Post number 21 of 33 in The Ganymede Progression.

Resentment is something which many of us find instinctive. It can be hard to let go of things which affected us personally, which hurt and which caused changes in our lives. Resentment can lead us into unhealthy modes of thought; obsession is a flavour of resentment, resenting that which we don’t have (or that which we do).

To resent something is to feel negatively about its place in our life. The challenge for Jedi is, our paths are what we have. They are what we need. They are everything in our lives. The bad stuff can certainly be good, if viewed from a different perspective. For example, is the flat tyre a major annoyance, or an opportunity to learn about fixing one’s own car? Is the divorce a crushing defeat of our expectations, or an opportunity to go out and find something better? Resentment says the former, in both cases.

Resentment has affected my path many times, but today I feel that it has largely loosened its grip on me. I need some more work in certain areas, but the reality is, what happened to me led me here, and today, I am fine. I am bruised and dented, but wiser.

It’s interesting to watch the odd flavours of resentment in others which they characterise as resentment in me. For example I get the impression my wife feels I resent her new boyfriend, because I had some concerns around him meeting our children. What she considered resentful in my actions was actually driven by a healthy concern for the welfare of my kids. It was her resentment of me, her belief I did not wish her to be happy which created the spectre of resentment in me.

In fact, I left my wife. I am happy in a new relationship and I want nothing more than for her to be happy and my kids to be safe. Is that a resentful position? Thinking further on this I allow this man to stay in a house I co-own rent free. I let him spend time I could otherwise be spending with my children, because I value his relationship with them. I do a lot to promote and facilitate his relationship with my ex.

I find this a lot in my life, and watching the lives of others: time and again, it is the person who is unable to let go who blames the other for holding on. The other is not necessarily holding on; the one who harbours resentment necessarily is. In most people this is an expression of their lack of self-awareness. They are not, after all, Jedi. I do not expect the same standard of character from someone who has not sworn to our path, and that I suppose is the burden of the Jedi: to see the best in others, even as they perceive the worst in you (the worst they can imagine, not even the worst they actually find).

Did I say “burden”? This is another resentful statement, and it does not reflect my true feelings here!
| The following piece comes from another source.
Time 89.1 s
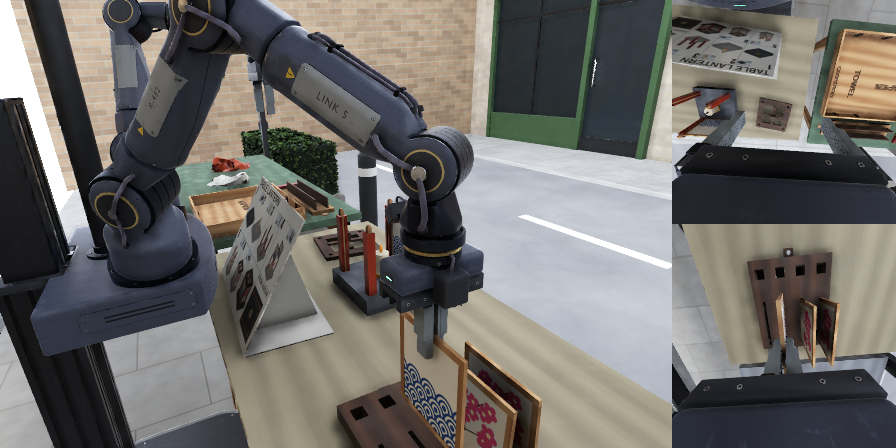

That’s another problem, language is subjective, personal. The person who resents will read the statement “I hope you’re happy!” as sarcasm, whereas the (comparatively) objective observer would find only a positive affirmation of another’s emotional well-being. The “burden” in this case is being free from the resentful illusions which cloud and obscure the reality of our situations. To lose one’s resentment at the expense of having to be around resentful people can certainly be painful, but it is authentic. It allows one to see things for what they are, including the way others “use” us in their resentful attitudes. We become the figures of blame for the deficiencies in others, in other words.
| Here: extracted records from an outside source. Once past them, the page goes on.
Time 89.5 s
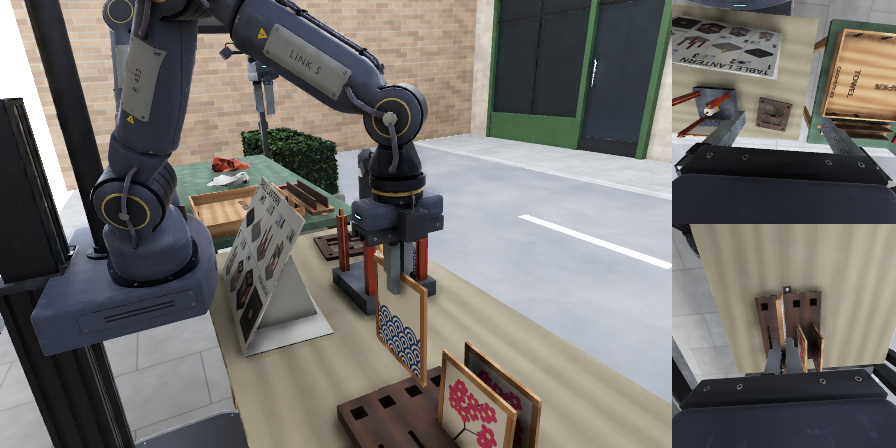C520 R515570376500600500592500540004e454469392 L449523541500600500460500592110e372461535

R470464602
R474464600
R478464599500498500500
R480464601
There’s a piece of advice for those with anxiety, which goes something like “Don’t worry what people are thinking about you – chances are, they aren’t”. Resentment speaks to a degree of selfishness or perhaps narcissism Jedi are wise to avoid. The idea things are done “to spite you” implies a kind of egocentric view that the behaviour of others revolves around you, when in reality the behaviour of others often revolves around them, or their loved ones, or those they seek to support. As such, it’s important to work from a position of genuine humility, in understanding that our ego and the go of others are but two aspects of the overarching unity.

What is more Jedi than accepting that the Other is the same as ourselves. Does the left hand resent the right? I don’t feel that makes any sense. Even if it’s hard, even if it doesn’t come easily, it is our place to drive down to the understanding that resentment is illusion; it gets us nowhere. It leads down a blind alley.

“For it is in giving that we receive;
It is in pardoning that we are pardoned.”